Маритха совсем не чувствовала беспокойства, передышка, даже краткая, отодвигала пешие походы хотя бы на несколько дней, и оттого ей было невыразимо хорошо. А еще оттого, что можно спокойно прилепиться к Тангару, лениво наблюдая за дорогой, раз за разом получая очередную порцию ласки. Совсем другое дело — на тарпе путешествовать! Сейчас путь в Латиштру уже не казался ей утомительным. Наоборот, хотелось почему-то растянуть его на много-много дней, добраться до поселка как можно позже. Ведь там все заново начнется: Великие, ключи, двери, бесконечные наставления, какие-то непонятные ей испытания, которых она вовсе не просила…

— Так дотянем?

— Через день-другой видно будет.

Ну и ладно. Только вот еще одно ноет, покоя не дает…

— А если нас найдут… вместе с тарпом? Ведь не пожалеют.

Тангар нехорошо усмехнулся, не выпуская ее руки.

— Не бойся.

— Я не боюсь, — уронила девушка.

Оказывается, она на самом деле нимало не боится, без удивления сообразила Маритха. И раньше думала, что никто из Великих в обиду ее не даст, а теперь — так совсем уверена. А вот за Тангара сердце неспокойно. Влезет в большую драку, а Раванга возьмет да пальцем не шевельнет. Дескать, такое уж дело его, хранительское, каждый должен свое место знать… Как там он говорил? Каждый свое дело должен… А ей Тангар теперь куда дороже того самого Раванги со всеми его дверями и куда важнее дороги неизвестно куда. Ах нет, теперь уже известно, куда они путь держат, если только Аркаис ее не обманул.

Девушка вздрогнула.

— Ты чего это?

Дорога тут пошла полегче, и Тангар обернулся, тревожно разглядывая Маритху. Слишком близко, чтобы скрыть внезапный лихорадочный блеск в глазах.

— Ничего. — Она старалась сдержать непрошеный трепет, но проклятое имя пошло отдаваться по всему телу. — На ветру выстыла. Сегодня холод такой вокруг, словно опять к Холодам повернуло. Как ты только терпишь…

Маритха мягко, нежно провела ладонью от самой его шеи по плечу, до кисти. Немного успокоилась, нащупав под курткой знакомые бугры мышц.

— Я привычный. — Он натянул ремни слева, обводя тарпа вокруг преграды, и бугры снова вздулись, вызывая ее безотчетный восторг.

Какой он!

— Ты лучше посмотри, что там в носилках. Сдается мне, там есть чем огонь развести. И еще много чего. Поищи… да заодно воду глянь. Да еду. Вдруг тоже завалялась. Если там вода есть, тогда нам с тобою крюк не придется делать. Тут по дороге озер подземных больше нету, внизу за перевалом надо сразу в сторону отворачивать, за водою подаваться.

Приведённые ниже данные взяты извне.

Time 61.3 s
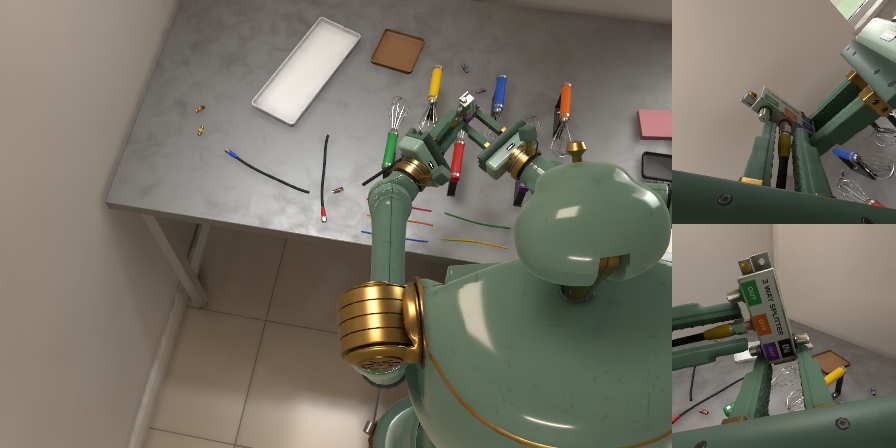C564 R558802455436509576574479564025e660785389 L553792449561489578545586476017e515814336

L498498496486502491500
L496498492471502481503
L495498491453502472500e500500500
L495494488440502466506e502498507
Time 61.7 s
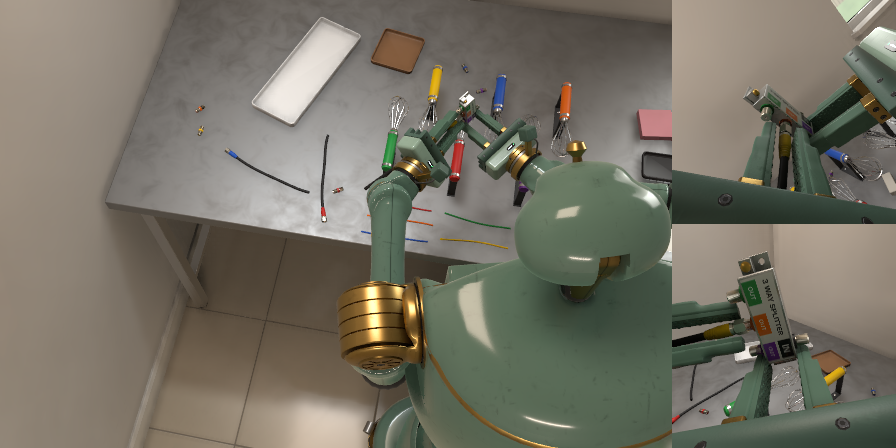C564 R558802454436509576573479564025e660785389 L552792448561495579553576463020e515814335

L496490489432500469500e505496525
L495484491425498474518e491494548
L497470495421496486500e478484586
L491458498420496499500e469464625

Девушка с сожалением оторвалась от своего спутника. В разоренные и перепачканные чем попало носилки лезть не хотелось, но мысль о пылающем жаровнике оказалась заманчивее любых ее опасений и даже объятий Тангара.

Мало-помалу она прибралась, как получилось. Жаровник оказался сбоку надбит, но вполне пригоден. Жир тоже отыскался, и почти полный бурдюк с водой, и мешочек с лепешками, да еще вяленина намного лучше той, что раздобыл Тангар у прыгающих камней. Как только нашлись фитили, Маритха развела огонь, продолжая по-хозяйски убираться и время от времени докладывать Тангару про свои находки. Хоть тарп им попался худой, да носилки непростые. Еды оказалось много и оружия. Девушка осторожно свалила его кучей в дальнем углу, пускай Тангар сам потом смотрит. Должно быть, тут четверо ютилось, а то и пятеро — вот и еще одна кружка.

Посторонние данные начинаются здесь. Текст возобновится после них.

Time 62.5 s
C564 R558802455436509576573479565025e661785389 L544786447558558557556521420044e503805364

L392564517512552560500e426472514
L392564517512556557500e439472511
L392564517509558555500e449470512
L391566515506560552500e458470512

Оставалось только гадать, что же тут случилось, но и так ясно — им несказанно повезло. Словно не было камней, скачущих под ногами, пещеры, где Маритха чуть сама свою Нить не укоротила, долгих дней ходьбы по горам, жажды и холода. Но все это было. А еще она нашла Тангара, приобрела кучу всякого запретного знания, нужного и ненужного, и слушала песню, после которой теперь как безумная… После которой одно только воспоминание о нем, одно его имя повергает в трепет. Так много за несколько дней, как будто целая жизнь промелькнула.

Неужто это он послал им с Тангаром такую удачу мохнатую на четырех огромных лапах? Ведь неспроста это все! Или Великий Раванга постарался? Нет, решила девушка, сердце подсказывает, что это не Раванга. Но как? Что с настоящими хозяевами случилось? Тоже его рука?

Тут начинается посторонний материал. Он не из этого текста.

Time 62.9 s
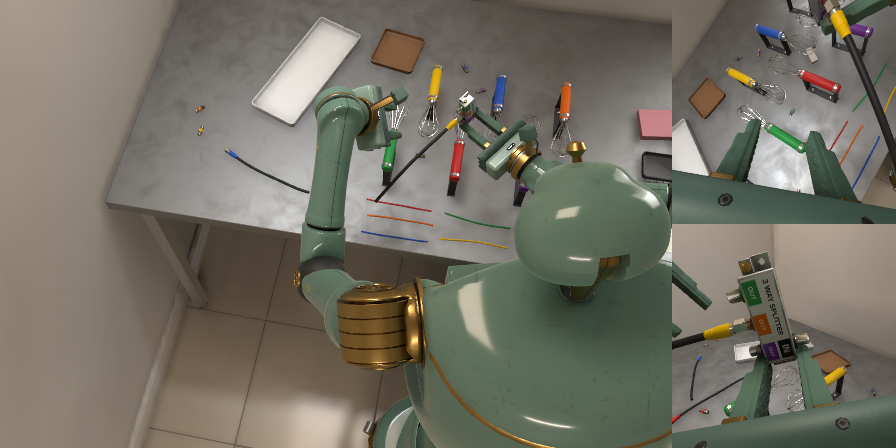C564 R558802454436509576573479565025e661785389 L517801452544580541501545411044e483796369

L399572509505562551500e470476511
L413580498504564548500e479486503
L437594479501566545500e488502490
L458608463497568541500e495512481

Оставалось только гадать, что девушка и делала до самого вечера, наслаждаясь, однако, плавным покачиванием тарпа и покоем своих собственных ног. Сердце не бухало по ребрам, внутри не горело, воздух плавно втекал и вытекал, будто она и не задыхалась несколько дней подряд. Куда взгляд ни кинь, только они с Тангаром, да тарп, да скалы и ветер. И еще огонь в жаровнике. Красота.

Эту ночь она запомнит надолго. Маритха уткнулась в грудь своего хранителя и тихо рыдала. Верно, старая уж будет, немощная, все забудет, а это — никакая сила забыть не заставит. Только смерть.

— Ты что? Снова плохо? — вопрошал он растерянно, гладил по волосам, неловко теребил за плечи, не понимая, что с нею делается.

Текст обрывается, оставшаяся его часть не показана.